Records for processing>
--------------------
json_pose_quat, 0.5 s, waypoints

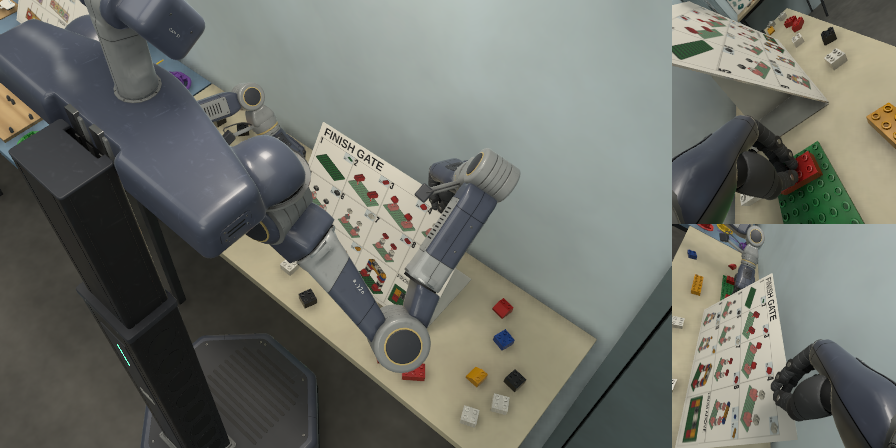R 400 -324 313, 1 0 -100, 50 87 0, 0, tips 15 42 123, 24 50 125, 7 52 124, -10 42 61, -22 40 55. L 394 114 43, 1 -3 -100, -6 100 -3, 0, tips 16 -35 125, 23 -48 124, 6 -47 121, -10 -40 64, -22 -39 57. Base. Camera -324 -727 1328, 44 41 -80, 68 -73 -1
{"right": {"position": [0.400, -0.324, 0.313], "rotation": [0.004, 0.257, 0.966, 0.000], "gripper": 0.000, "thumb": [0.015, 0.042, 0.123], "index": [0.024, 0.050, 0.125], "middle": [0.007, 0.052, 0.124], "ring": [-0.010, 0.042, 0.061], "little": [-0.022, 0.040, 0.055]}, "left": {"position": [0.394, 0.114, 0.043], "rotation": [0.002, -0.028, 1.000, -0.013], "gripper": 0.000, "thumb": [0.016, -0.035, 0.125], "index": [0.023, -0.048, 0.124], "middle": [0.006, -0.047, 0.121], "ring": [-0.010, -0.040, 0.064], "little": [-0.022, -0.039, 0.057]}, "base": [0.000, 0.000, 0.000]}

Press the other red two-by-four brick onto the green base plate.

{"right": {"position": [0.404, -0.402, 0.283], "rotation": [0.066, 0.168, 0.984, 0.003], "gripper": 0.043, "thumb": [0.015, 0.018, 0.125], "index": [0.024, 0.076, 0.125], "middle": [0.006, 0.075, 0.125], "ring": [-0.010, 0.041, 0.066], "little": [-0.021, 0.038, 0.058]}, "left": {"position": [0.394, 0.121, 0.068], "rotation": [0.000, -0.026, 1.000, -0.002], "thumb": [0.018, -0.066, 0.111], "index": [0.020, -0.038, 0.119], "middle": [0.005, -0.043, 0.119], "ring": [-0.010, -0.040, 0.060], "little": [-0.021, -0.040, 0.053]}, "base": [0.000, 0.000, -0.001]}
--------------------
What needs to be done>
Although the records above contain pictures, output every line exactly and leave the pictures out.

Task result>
json_pose_quat, 0.5 s, waypoints

R 400 -324 313, 1 0 -100, 50 87 0, 0, tips 15 42 123, 24 50 125, 7 52 124, -10 42 61, -22 40 55. L 394 114 43, 1 -3 -100, -6 100 -3, 0, tips 16 -35 125, 23 -48 124, 6 -47 121, -10 -40 64, -22 -39 57. Base. Camera -324 -727 1328, 44 41 -80, 68 -73 -1
{"right": {"position": [0.400, -0.324, 0.313], "rotation": [0.004, 0.257, 0.966, 0.000], "gripper": 0.000, "thumb": [0.015, 0.042, 0.123], "index": [0.024, 0.050, 0.125], "middle": [0.007, 0.052, 0.124], "ring": [-0.010, 0.042, 0.061], "little": [-0.022, 0.040, 0.055]}, "left": {"position": [0.394, 0.114, 0.043], "rotation": [0.002, -0.028, 1.000, -0.013], "gripper": 0.000, "thumb": [0.016, -0.035, 0.125], "index": [0.023, -0.048, 0.124], "middle": [0.006, -0.047, 0.121], "ring": [-0.010, -0.040, 0.064], "little": [-0.022, -0.039, 0.057]}, "base": [0.000, 0.000, 0.000]}

Press the other red two-by-four brick onto the green base plate.

{"right": {"position": [0.404, -0.402, 0.283], "rotation": [0.066, 0.168, 0.984, 0.003], "gripper": 0.043, "thumb": [0.015, 0.018, 0.125], "index": [0.024, 0.076, 0.125], "middle": [0.006, 0.075, 0.125], "ring": [-0.010, 0.041, 0.066], "little": [-0.021, 0.038, 0.058]}, "left": {"position": [0.394, 0.121, 0.068], "rotation": [0.000, -0.026, 1.000, -0.002], "thumb": [0.018, -0.066, 0.111], "index": [0.020, -0.038, 0.119], "middle": [0.005, -0.043, 0.119], "ring": [-0.010, -0.040, 0.060], "little": [-0.021, -0.040, 0.053]}, "base": [0.000, 0.000, -0.001]}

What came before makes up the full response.